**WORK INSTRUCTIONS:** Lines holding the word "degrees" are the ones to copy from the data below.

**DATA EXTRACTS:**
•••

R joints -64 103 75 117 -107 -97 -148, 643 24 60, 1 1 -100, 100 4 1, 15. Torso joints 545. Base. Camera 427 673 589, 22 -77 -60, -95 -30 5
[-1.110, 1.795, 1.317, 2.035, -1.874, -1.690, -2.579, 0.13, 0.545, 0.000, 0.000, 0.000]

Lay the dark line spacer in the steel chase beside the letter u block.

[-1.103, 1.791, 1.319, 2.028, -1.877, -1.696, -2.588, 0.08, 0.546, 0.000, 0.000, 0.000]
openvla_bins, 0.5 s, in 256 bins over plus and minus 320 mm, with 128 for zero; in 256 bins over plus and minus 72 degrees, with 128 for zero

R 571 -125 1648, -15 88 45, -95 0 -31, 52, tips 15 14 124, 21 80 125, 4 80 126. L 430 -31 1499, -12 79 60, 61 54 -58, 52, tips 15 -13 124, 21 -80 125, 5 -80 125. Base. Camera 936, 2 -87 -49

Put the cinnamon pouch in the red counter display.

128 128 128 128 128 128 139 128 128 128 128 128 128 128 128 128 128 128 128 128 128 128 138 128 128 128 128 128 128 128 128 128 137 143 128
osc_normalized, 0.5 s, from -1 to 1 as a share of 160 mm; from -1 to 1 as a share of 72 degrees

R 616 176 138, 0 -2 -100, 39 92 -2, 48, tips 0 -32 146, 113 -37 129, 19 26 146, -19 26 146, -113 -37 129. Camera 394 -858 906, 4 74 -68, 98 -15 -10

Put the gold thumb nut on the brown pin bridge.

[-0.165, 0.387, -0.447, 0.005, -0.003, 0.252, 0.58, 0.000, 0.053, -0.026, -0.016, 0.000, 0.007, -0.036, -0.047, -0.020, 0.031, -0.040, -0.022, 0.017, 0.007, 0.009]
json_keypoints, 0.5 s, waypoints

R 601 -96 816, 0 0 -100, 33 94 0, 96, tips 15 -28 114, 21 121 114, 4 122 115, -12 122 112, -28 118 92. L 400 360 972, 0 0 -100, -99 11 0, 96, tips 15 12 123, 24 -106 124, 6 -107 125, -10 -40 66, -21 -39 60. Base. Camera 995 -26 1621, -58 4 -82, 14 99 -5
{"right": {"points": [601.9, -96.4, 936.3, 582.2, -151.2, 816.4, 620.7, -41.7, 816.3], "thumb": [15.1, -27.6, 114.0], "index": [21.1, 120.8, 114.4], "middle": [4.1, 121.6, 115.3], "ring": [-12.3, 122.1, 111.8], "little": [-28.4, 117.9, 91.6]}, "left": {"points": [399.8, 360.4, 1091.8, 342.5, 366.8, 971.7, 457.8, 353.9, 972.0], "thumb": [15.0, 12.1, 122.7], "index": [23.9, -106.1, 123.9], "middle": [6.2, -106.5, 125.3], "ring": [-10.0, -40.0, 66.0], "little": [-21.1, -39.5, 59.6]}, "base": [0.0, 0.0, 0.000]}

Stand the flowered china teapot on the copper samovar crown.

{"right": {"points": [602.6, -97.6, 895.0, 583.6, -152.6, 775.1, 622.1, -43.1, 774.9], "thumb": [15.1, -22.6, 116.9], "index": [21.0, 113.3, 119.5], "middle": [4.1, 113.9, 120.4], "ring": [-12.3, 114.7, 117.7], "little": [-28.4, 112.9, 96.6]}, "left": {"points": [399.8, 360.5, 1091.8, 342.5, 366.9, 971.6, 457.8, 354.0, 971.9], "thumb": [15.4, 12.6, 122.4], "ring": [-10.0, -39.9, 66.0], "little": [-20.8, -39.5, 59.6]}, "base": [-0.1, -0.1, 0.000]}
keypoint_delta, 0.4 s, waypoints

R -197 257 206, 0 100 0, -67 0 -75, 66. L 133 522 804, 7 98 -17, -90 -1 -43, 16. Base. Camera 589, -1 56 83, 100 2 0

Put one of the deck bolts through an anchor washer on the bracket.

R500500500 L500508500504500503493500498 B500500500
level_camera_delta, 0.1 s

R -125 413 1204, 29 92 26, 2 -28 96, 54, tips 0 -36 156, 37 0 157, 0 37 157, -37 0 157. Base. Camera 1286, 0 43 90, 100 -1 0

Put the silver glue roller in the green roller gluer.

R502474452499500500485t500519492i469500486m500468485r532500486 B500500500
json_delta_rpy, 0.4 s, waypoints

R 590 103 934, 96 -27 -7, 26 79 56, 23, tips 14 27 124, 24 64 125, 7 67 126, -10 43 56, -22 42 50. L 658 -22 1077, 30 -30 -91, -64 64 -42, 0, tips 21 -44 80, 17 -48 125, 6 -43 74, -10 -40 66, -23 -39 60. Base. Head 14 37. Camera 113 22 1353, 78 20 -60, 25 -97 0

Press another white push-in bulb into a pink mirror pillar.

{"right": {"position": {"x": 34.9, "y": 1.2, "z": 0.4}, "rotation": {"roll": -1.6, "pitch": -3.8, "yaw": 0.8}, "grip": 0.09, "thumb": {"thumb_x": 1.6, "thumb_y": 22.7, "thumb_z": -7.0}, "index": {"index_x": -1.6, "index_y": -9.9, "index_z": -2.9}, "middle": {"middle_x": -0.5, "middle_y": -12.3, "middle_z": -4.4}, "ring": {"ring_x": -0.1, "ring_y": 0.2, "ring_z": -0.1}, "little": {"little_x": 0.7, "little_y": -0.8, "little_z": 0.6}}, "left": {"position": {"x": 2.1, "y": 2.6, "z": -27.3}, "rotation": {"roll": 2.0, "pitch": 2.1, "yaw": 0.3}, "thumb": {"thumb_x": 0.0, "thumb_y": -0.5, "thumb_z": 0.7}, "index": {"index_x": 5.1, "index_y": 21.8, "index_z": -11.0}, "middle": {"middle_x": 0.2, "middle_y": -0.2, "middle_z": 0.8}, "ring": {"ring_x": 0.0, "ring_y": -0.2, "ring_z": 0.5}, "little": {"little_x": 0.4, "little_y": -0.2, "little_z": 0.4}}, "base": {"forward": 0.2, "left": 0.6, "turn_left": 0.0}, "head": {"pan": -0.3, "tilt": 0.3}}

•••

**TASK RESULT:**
openvla_bins, 0.5 s, in 256 bins over plus and minus 320 mm, with 128 for zero; in 256 bins over plus and minus 72 degrees, with 128 for zero
osc_normalized, 0.5 s, from -1 to 1 as a share of 160 mm; from -1 to 1 as a share of 72 degrees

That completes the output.